De Gnostische evangeliën worden toegeschreven aan een groep met de naam, verrassend genoeg, ‘Gnostici’. Hun naam komt van het Griekse woord gnosis en betekent ‘kennis’. Deze mensen gingen er van uit dat zij de beschikking hadden over speciale, geheime kennis, die gewone mensen niet hadden.
Toen het christendoem zich verspreidde vermengde de Gnostici een aantal elementen en doctrines van het christendom in hun eigen leer. Daarbij vormde ze het gnosticisme om tot een namaak christendom. Misschien wilden ze aantrekkelijk blijven, door Jezus ook op hun poster te zetten. Maar om hun gedachtegoed uit te lijnen met het christendom, moest Jezus opnieuw worden uitgevonden. Daarbij moest hij worden ontdaan van zowèl zijn menselijkheid als ook zijn absolute goddelijkheid. In ‘De Oxford Geschiedenis van het Christendom’ schreef John McManners het volgende over de gnostische vermengen van christelijk en mythisch geloof:
“Het is gnosticisme was (en is nog altijd) een theosofie met vele ingrediënten. Occultisme en oosters mysticisme werden vermengd met astrologie en magie. Ze verzamelden uitspraken van Jezus passend gemaakt in hun eigen interpretatie (zoals in het ‘evangelie’ van Thomas) en ze boden hun volgelingen een alternatieve en concurrerende vorm van christendom.”[1]
Vroege Kritiek
Een milde vorm van de gnostische filosofie kwam al in de eerste eeuw op, slechts tientallen jaren na de dood van Jezus. De apostelen deden hun uiterste best in hun leer en geschriften om aan te wijzen dat die gedachten tegenover de waarheid van Jezus stonden, van wie zij de ooggetuigen waren geweest.
Kijk bijvoorbeeld eens naar wat de apostel Johannes schrijft tegen het einde van de eerste eeuw:
“Wie is de leugenaar dan wie loochent, dat Jezus de Christus is? Dit is de antichrist, die de Vader en de Zoon loochent” (1Joh 2:22)
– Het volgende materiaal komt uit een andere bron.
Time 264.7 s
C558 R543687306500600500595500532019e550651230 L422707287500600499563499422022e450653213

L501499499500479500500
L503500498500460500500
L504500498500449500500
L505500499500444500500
In navolging van de leer van de Apostelen veroordeelden de vroege kerkleiders de Gnostici eenstemmig als een sekte. Kerkvader Irenaeus, die 140 jaar voor het concilie van Nicaea schreef, bevestigde dat de Gnostici door de kerk als ketters waren veroordeeld. Hij wees ook hun “evangeliën” af. En over de vier evangeliën in het Nieuwe Testament zei hij: “Het is niet mogelijk dat de Evangeliën minder of meer in getal zijn dan ze zijn.”[2]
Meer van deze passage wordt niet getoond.